I am ashamed to associate myself with the total chick lit crap I’m writing for Nanowrimo but I was persuaded to be brave by this woman who boldly posted her own Nano opening for all to see and kinda dared me to do the same.
Disclaimer: I wouldn’t read it myself.
But anyhow I keep telling myself it’s purely an exercise in getting words on a page. My short story I wrote for a competition recently is (IMO) of a much higher calibre but I can’t publish that anywhere until after the judging according to the rules so…
Here’s the start of Chapter 2
Greg should have known the blonde in the 4×4 couldn’t handle the thing properly – even on an open road with signposts to her destination every frikken 5 metres before she got there he’d still nearly driven up her ass. The glimpse he’d gotten of her in her wing mirror as he’d approached her from behind gave him the fleeting impression of a petite chick with messy golden curls who looked like she would be better suited to a safer vehicle in a suburban town than bowling down Route 62 on a scorching summer day in a boxy Landrover. As he sped away from the scene of the almost-crash and flung her a rude sign to let her know what he thought about her driving skills he continued to watch in the review mirror and saw her clambering out of the car. Good heavens she was the size of a child. How could her legs ever reach the pedals? She was a total menace to other drivers. Especially ones who drove sleek machines of beauty like his own Maserati. He smiled and stroked the steering wheel, his mood lifting as he forgot about Blondie and the close call. He’d made good time from Hermanus and should be at his sister’s small holding within another 5 or 10 minutes. He groaned at the thought. Weddings were not really his thing. In his younger days he’d enjoyed making out with a bridesmaid or three at his friends’ weddings, but he was jaded now. At the ripe age of 35 he’d seen too many divorces coming out of those youngster’s weddings, his friends discussed daddy-weekends and griped about maintenance payments and the whole wedding thing seemed a bad joke played by cupid who blinded young fools to their lovers’ faults just long enough for them to get hitched and then whipped off the blindfold and flew away laughing.
But this was a family affair – his sister, his baby sister had, at 29, met a man she wanted to spend her life with and it fell to him to give her away. What with their dad having died last year from a heart attack. He couldn’t let Laurie down – or Mum for that matter. Although his colleagues and all but his closest friend Thabo found Greg to be abrupt to the point of rude, impatient and marked with a streak of chauvinism – not uncommon among South African men – when he was with his sister she brought out the usually hidden softer side.

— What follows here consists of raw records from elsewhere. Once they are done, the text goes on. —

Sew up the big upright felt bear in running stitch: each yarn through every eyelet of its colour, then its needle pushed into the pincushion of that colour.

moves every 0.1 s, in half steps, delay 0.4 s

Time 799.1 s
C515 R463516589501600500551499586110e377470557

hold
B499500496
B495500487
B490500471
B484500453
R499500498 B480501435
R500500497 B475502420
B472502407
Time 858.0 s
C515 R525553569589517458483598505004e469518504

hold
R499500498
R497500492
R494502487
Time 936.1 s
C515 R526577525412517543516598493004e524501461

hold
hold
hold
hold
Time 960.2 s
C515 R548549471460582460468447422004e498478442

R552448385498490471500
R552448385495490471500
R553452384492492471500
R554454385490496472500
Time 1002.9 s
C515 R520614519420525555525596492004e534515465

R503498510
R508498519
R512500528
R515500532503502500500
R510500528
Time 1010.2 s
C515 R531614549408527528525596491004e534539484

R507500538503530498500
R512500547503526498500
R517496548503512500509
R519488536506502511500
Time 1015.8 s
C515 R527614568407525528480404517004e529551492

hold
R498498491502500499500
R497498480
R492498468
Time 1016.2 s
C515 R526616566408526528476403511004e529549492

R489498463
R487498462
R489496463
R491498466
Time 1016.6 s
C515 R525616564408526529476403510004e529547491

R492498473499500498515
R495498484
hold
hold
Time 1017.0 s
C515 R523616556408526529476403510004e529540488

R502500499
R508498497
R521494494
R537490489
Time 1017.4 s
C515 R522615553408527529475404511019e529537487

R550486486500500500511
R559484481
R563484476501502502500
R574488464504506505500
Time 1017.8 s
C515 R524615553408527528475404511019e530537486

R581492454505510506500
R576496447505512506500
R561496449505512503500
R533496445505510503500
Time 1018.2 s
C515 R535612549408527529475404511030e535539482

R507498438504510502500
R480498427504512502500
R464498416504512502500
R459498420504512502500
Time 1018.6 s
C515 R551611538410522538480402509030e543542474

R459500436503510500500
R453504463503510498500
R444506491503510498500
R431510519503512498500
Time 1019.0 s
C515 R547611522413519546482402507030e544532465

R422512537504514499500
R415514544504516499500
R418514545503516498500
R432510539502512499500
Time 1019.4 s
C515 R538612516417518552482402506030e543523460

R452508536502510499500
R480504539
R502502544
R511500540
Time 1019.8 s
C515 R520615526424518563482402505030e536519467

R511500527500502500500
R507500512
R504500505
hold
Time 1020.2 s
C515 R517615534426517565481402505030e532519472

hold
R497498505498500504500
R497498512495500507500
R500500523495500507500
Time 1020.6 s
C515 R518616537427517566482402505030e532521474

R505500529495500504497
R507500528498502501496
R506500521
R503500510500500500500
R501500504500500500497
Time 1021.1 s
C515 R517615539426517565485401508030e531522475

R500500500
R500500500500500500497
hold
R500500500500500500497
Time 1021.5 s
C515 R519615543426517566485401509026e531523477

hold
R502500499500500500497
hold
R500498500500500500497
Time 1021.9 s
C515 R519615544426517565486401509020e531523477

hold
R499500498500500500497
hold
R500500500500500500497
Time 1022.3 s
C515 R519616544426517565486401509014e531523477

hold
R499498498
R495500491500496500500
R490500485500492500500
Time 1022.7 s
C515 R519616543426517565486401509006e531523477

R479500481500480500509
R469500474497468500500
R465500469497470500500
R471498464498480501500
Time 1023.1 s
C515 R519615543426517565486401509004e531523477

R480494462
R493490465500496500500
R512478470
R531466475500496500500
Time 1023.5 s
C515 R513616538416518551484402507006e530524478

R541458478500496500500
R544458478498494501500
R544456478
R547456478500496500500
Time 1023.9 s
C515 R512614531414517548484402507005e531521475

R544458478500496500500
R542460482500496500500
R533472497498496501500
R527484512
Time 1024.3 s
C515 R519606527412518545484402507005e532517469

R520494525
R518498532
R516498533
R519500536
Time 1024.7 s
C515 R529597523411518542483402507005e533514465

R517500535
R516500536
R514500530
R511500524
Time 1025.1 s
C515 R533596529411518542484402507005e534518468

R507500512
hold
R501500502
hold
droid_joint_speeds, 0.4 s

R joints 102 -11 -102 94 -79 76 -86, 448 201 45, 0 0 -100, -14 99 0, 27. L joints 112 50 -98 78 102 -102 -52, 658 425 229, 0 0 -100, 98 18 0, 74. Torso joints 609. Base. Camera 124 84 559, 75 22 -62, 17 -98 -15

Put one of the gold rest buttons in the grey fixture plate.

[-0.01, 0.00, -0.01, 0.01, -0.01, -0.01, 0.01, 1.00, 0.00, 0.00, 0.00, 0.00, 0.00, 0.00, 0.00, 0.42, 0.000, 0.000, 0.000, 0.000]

They were genuinely close and could laugh, talk, hell, he’d even cried on her shoulder more than once. He’d do pretty much anything for her.
For better or worse, he thought with a grim smile, he would go through with the ordeal and do it with good grace.
If it killed him.
PS I love the nifty Nano widget showing my word count that I added to this blog last night (see the RHS of this page). Cute innit?